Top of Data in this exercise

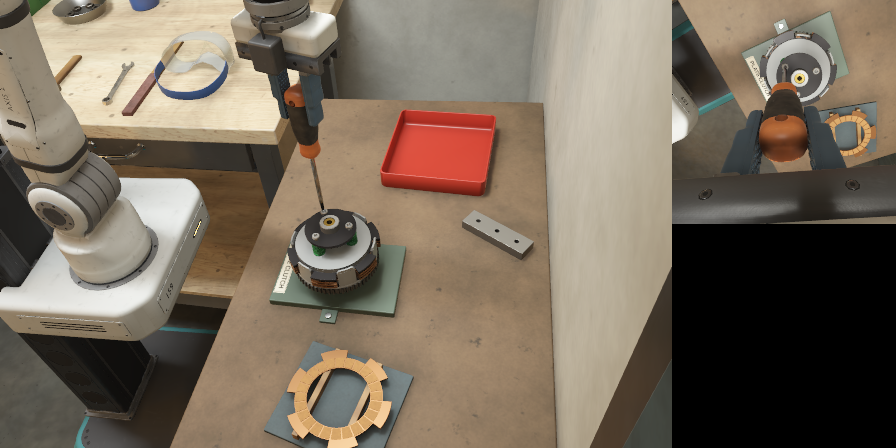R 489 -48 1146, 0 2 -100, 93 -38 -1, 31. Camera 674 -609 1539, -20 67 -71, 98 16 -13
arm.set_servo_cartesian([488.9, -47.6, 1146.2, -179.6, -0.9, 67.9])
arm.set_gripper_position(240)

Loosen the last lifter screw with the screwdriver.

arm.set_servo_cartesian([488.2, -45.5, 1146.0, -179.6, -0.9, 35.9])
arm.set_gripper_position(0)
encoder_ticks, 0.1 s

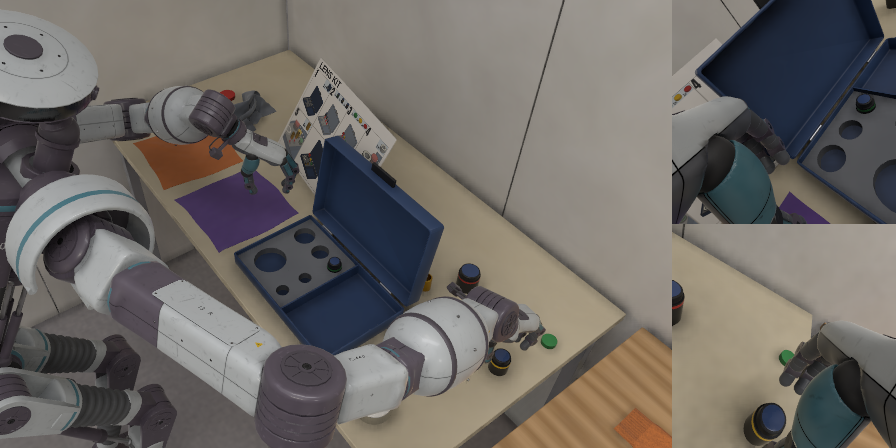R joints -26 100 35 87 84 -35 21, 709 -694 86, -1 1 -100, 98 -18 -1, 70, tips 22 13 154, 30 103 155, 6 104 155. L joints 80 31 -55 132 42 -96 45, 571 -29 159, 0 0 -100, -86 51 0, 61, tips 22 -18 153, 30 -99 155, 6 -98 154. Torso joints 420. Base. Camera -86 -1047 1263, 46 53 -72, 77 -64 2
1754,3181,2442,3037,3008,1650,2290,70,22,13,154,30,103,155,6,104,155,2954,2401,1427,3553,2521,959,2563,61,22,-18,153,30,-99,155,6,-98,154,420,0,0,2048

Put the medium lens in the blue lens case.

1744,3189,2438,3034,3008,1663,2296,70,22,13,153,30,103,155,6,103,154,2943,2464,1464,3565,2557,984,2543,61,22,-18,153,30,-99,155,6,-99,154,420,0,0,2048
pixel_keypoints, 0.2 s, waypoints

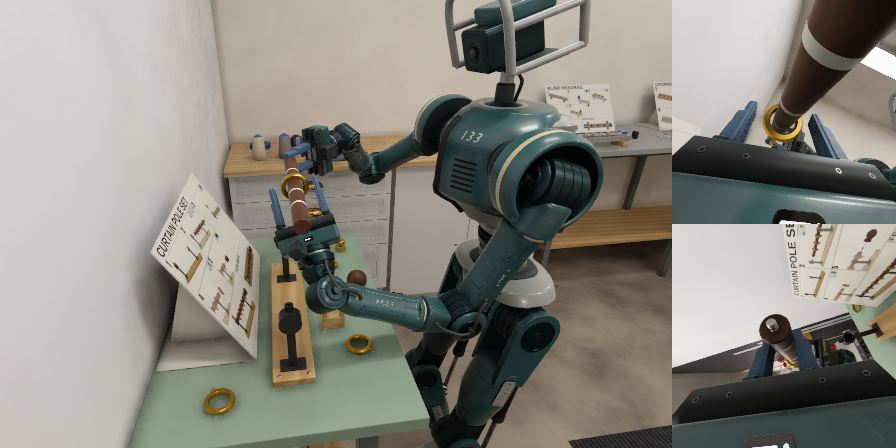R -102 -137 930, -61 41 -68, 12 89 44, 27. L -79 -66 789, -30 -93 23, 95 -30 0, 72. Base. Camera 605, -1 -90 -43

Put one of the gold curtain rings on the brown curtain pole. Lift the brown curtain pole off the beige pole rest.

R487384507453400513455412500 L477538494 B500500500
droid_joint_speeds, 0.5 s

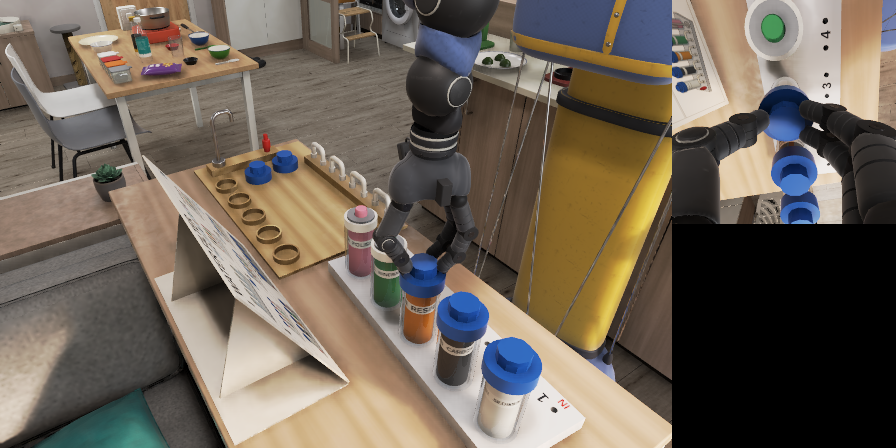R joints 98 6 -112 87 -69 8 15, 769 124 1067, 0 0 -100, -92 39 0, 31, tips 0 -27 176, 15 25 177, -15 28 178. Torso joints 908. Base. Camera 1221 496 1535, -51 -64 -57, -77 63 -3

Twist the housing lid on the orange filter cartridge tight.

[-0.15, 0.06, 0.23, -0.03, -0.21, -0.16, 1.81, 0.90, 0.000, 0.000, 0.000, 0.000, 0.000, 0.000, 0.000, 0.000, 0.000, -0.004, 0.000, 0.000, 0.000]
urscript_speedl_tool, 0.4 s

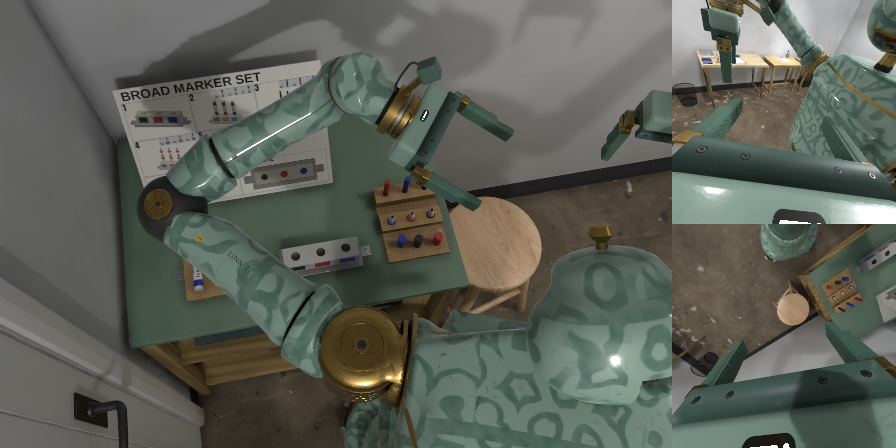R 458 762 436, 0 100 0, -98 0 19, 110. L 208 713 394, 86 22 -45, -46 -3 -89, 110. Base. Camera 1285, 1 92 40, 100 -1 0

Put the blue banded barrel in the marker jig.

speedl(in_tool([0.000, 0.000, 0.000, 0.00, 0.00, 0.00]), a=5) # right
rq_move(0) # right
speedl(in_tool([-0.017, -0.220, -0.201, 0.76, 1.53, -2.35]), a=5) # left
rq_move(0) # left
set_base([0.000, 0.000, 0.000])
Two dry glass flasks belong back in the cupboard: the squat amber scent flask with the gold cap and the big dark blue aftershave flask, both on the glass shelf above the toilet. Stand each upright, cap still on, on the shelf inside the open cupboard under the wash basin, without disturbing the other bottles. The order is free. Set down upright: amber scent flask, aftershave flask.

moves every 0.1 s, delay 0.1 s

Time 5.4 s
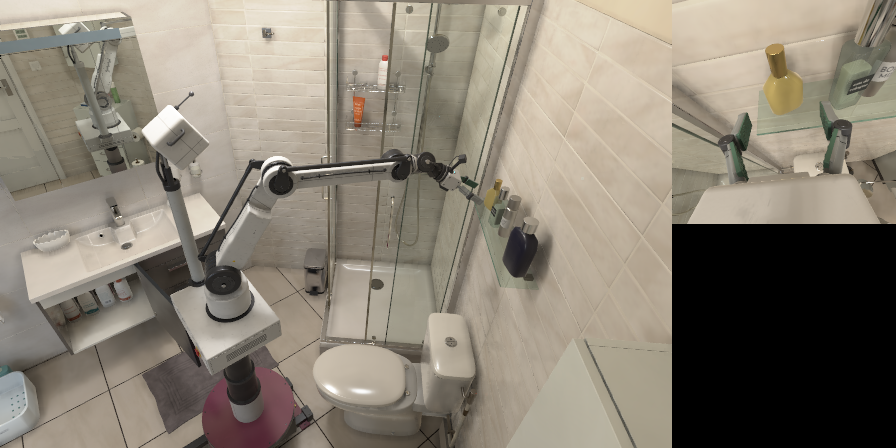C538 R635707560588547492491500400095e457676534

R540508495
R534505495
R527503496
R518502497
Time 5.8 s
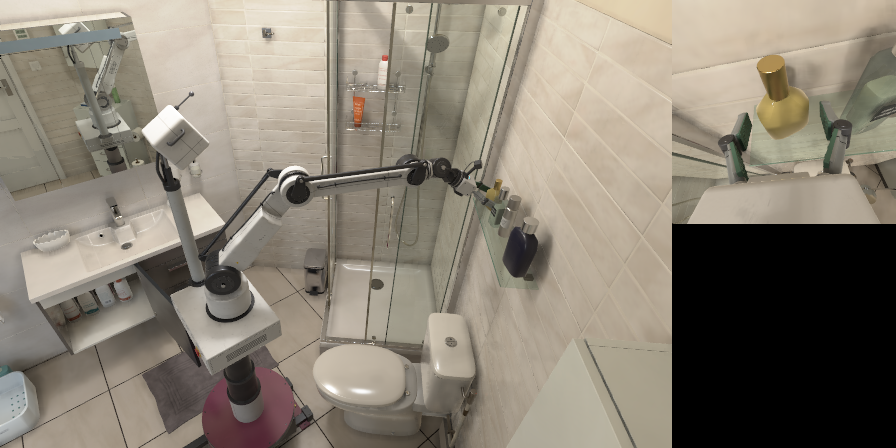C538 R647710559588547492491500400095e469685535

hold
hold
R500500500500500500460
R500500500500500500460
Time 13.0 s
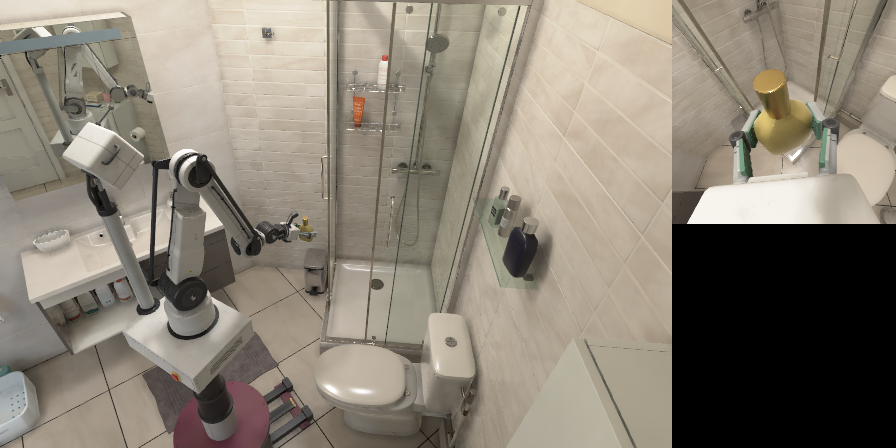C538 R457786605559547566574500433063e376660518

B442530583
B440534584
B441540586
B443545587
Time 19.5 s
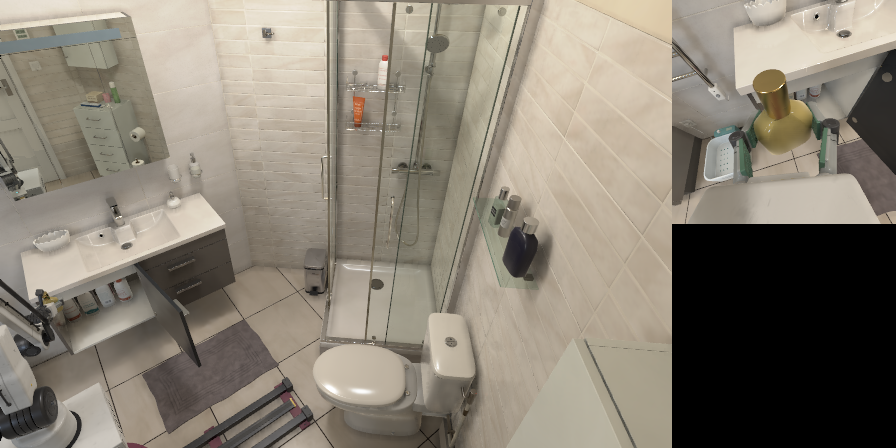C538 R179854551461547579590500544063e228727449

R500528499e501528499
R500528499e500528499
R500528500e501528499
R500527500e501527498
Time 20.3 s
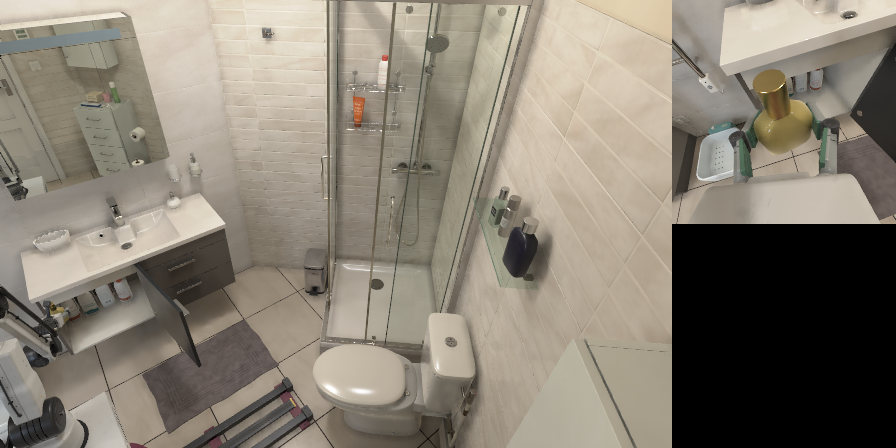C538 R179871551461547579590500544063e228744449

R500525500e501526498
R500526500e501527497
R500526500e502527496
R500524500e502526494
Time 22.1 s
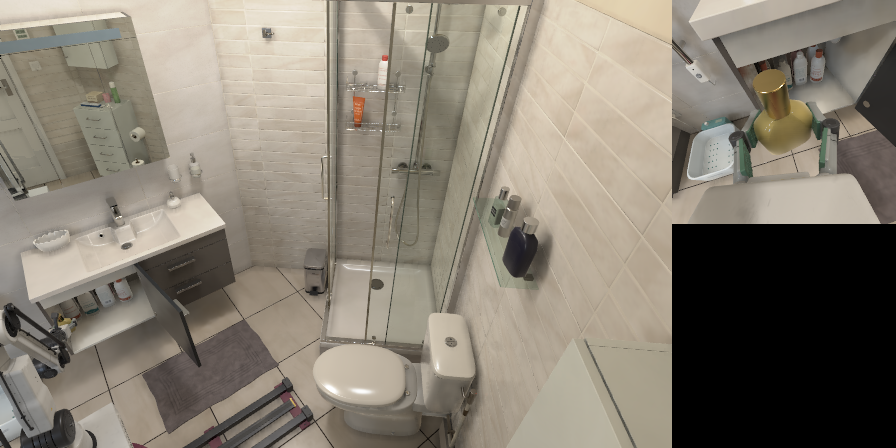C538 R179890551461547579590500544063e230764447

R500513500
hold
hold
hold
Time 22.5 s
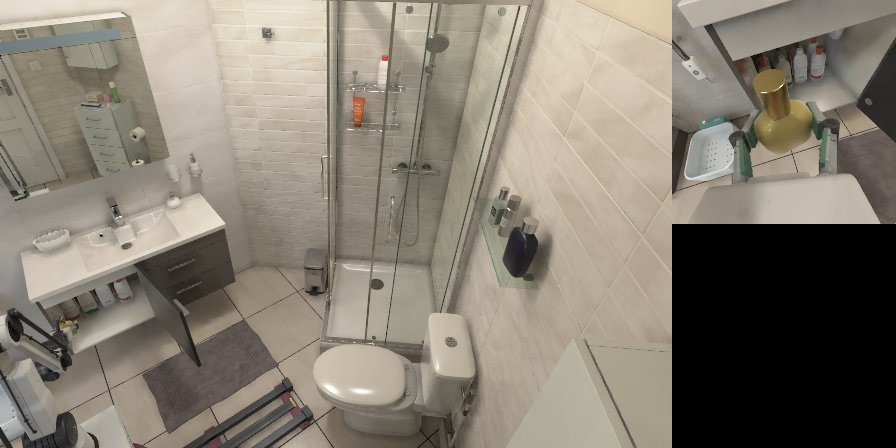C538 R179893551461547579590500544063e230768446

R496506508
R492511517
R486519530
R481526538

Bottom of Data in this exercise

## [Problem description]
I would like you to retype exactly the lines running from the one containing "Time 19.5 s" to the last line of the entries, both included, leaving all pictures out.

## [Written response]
Time 19.5 s
C538 R179854551461547579590500544063e228727449

R500528499e501528499
R500528499e500528499
R500528500e501528499
R500527500e501527498
Time 20.3 s
C538 R179871551461547579590500544063e228744449

R500525500e501526498
R500526500e501527497
R500526500e502527496
R500524500e502526494
Time 22.1 s
C538 R179890551461547579590500544063e230764447

R500513500
hold
hold
hold
Time 22.5 s
C538 R179893551461547579590500544063e230768446

R496506508
R492511517
R486519530
R481526538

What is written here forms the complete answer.